Showing off his mountain bike and solar-powered outdoor shower, he said the camp was “a place to regroup and re-establish myself in the workplace”.

He may have to move fast, however. Lakeland authorities have launched a legal bid to tear down the camp and evict its residents from public land. With no right to shelter, they would have to compete for the handful of motel rooms offered nightly by the county.

Mr Brigham and the tenants are fighting the case with Jeffrey Wild, a New York attorney working for free. “This is the ground zero of the financial crisis,” said Mr Wild. “These people are that worse-case scenario you always hope never happens to you”.

In fact, it can happen to anyone, said Mr Wild, whose father was raised in New York during the Great Depression and frequently “had to leave in the middle of the night when the rent was due”.

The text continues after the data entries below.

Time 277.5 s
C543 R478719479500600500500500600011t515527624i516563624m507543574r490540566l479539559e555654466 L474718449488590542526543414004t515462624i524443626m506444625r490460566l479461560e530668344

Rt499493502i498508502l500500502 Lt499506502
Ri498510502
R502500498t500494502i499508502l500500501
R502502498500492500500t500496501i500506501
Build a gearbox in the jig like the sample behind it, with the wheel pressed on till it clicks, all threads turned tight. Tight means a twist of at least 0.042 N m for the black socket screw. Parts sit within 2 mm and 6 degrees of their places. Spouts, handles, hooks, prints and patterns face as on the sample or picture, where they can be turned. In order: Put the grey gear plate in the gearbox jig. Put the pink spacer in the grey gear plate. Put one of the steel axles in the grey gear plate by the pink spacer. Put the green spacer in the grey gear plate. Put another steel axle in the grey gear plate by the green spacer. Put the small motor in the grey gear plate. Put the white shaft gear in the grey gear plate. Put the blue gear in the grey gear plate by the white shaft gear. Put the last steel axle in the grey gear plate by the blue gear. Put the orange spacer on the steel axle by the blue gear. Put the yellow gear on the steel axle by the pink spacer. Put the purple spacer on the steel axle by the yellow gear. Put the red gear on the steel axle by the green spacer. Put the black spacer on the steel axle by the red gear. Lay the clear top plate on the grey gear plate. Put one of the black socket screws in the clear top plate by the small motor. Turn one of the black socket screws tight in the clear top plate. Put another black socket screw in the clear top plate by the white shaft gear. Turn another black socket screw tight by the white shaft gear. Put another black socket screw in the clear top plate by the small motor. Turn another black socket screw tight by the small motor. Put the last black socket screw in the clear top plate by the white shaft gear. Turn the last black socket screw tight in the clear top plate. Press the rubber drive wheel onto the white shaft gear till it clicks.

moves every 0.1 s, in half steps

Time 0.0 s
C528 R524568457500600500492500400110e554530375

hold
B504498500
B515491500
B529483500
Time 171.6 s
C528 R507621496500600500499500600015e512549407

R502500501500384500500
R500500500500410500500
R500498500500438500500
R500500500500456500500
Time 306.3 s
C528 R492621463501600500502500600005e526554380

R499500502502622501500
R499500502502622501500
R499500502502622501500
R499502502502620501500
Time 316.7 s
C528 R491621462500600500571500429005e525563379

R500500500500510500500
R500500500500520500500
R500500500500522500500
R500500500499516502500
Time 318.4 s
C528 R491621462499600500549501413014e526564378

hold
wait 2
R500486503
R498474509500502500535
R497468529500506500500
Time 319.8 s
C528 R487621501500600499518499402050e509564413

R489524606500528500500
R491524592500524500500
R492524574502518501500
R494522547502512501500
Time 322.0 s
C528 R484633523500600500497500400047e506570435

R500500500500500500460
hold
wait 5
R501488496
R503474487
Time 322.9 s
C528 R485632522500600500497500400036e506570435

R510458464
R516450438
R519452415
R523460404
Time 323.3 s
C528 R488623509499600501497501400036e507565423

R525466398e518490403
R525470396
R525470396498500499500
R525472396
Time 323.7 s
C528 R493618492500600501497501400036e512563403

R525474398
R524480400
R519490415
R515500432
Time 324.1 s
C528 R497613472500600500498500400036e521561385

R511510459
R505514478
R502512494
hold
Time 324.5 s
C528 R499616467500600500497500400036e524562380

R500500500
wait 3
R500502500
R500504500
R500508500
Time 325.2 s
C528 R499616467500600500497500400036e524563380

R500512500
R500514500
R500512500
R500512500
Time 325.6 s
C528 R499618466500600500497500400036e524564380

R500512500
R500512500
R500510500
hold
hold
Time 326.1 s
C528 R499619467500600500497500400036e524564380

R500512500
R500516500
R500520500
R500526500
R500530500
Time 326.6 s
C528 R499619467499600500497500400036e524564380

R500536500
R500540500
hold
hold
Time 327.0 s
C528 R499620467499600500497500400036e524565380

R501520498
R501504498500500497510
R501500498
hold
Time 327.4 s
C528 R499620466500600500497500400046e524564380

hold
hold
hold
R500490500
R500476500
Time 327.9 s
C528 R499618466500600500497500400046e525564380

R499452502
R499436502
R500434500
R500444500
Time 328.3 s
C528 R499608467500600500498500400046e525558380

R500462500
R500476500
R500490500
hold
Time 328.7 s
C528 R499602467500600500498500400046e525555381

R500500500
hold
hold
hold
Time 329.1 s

“We have commercial artists, occupational therapists, small business owners who went bankrupt,” he said. “More and more white-collar workers.” Mr Wild is preparing a class action lawsuit on behalf of all the homeless people in Lakeland, demanding the right to basic shelter.

Without it, the mentally bruised residents of Tent City seem most anxious about having to once again beg relatives. “They all have their own families to feed,” said Mrs Berenzweig. “My mother is still alive, she’s 93. She thinks I’m still living in New York. If she found out about this, she would just die.”